On Nov 27, 2005, at 7:24 PM, Jack Sarfatti wrote:
Another Go at this:
Round 2. :-)
OK, let's look at this once more. The problem here is how to properly apply Feynman's rules. Let's review those rules.
I. Add amplitudes before squaring if one cannot distinguish the alternatives.
II. Square the amplitudes before adding if one can distinguish the alternatives.
Jensen's eq. 3 is, he claims, the coherent superposition
|2> = (1/2)^1/2[|2+> + |2->] (3)
for the total experimental arrangement in fig 3 p. 3.
Let | ) be the basis for the detectors A&B of photon 2 on the RHS of fig 3.
Jensen's eq. 4 is
|2+> = cos@|2A) - sin@|2B)
|2-> = sin@|2A) + cos@|2B) (4)
Substitute (4) into (3) to get
|2> = (1/2)^1/2[(cos@ + sin@)|2A) + (cos@ - sin@)|2B)] (4) + (3)
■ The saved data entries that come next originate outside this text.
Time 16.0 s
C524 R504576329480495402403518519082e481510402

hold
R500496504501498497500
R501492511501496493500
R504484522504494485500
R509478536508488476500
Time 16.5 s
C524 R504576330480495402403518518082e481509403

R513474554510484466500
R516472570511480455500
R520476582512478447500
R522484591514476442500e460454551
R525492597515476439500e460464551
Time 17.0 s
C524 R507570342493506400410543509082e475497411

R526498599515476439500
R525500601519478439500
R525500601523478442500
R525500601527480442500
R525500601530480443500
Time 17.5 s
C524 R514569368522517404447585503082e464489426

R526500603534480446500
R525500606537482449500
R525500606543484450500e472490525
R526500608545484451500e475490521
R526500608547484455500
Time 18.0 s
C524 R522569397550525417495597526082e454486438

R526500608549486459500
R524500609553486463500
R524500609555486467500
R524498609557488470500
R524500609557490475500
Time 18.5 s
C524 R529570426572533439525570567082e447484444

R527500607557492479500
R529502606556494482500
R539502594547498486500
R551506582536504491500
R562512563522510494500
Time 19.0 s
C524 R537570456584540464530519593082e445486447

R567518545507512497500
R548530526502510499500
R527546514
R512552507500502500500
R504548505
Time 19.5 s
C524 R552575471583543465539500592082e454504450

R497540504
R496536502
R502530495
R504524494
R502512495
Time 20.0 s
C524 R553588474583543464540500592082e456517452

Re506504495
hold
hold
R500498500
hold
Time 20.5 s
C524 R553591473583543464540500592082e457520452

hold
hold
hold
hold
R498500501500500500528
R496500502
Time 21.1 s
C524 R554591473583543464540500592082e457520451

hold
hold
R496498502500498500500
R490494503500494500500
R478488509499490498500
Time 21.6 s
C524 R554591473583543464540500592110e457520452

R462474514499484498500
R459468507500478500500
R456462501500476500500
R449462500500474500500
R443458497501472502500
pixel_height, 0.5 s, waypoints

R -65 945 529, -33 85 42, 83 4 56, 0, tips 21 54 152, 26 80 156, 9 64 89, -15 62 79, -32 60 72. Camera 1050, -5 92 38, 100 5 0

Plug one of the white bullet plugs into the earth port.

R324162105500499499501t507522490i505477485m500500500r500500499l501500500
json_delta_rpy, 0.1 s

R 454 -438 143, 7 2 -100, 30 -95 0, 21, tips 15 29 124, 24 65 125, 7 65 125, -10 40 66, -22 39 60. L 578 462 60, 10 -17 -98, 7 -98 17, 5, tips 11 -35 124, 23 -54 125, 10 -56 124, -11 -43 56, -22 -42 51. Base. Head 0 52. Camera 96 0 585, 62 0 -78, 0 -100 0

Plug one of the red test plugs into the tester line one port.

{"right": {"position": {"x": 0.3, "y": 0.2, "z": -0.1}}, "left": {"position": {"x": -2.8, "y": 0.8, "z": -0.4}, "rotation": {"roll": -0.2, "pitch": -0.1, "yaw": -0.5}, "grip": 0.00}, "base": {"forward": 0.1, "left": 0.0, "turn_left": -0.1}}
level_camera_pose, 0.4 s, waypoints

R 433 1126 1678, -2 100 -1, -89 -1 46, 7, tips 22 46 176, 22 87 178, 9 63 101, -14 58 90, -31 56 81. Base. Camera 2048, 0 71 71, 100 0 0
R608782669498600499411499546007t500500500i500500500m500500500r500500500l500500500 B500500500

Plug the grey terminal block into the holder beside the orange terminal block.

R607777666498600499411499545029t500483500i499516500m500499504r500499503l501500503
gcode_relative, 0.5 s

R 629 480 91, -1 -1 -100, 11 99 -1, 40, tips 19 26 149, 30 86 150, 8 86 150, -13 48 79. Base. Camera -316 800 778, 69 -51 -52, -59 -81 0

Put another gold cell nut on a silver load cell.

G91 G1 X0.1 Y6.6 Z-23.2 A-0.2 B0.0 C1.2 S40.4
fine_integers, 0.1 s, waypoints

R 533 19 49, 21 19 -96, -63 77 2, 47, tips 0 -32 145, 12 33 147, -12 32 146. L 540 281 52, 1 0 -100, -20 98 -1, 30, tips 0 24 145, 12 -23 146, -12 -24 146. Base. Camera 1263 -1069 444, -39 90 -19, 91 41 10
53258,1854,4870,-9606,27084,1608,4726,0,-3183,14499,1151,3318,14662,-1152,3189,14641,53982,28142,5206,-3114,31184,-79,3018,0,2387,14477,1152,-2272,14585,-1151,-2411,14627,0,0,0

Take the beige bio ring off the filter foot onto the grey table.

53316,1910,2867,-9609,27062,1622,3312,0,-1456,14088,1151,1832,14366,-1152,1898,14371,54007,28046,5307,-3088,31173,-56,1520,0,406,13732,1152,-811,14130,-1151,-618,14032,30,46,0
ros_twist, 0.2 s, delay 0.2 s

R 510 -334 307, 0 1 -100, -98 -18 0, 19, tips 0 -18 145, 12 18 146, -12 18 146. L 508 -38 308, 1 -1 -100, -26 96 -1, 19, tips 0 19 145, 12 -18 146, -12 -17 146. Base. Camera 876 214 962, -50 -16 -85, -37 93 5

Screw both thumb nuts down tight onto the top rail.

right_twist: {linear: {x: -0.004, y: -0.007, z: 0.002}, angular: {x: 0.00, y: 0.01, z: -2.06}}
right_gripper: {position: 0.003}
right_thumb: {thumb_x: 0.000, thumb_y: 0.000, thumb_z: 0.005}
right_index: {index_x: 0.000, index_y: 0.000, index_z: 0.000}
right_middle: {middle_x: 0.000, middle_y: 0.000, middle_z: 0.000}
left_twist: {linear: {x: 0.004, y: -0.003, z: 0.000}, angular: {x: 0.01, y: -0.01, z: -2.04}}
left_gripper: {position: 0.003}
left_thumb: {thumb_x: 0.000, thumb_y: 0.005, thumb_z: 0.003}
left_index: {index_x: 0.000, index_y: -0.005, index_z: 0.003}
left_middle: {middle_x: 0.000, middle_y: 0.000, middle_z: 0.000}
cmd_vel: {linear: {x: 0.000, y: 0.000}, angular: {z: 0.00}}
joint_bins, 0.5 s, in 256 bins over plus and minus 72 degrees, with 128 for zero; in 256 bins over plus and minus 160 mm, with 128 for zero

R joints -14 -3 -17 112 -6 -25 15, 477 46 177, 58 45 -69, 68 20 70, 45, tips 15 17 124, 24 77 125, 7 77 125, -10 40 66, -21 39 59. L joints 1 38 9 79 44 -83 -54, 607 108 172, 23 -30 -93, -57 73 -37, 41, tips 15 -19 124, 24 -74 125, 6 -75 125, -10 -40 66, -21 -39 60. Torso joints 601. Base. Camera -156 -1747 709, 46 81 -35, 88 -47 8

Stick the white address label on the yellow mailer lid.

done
The key physical assumption here is that (3) is a single pure state not a mixture.
If that assumption is correct, then
p(A) = (1/2)(cos@ + sin@)^2 = (1/2)(1 + cos2@)
p(B) = (1/2)(cos@ - sin@)^2 = (1/2)(1 - cos2@)
Now this is Jensen's argument. Nick seems to be saying that his physical assumption is wrong, i.e. that (3) is not coherent, but is a random mixture, so that
p(A) = p(B) = 1/2 for fig 3
and the same for fig 5. Hence no signal nonlocality.
On the other hand Jensen claims that these modulated probabilities are locally seen in actual experiments? Is that correct. If so, then really you deny Jensen's eq. 3.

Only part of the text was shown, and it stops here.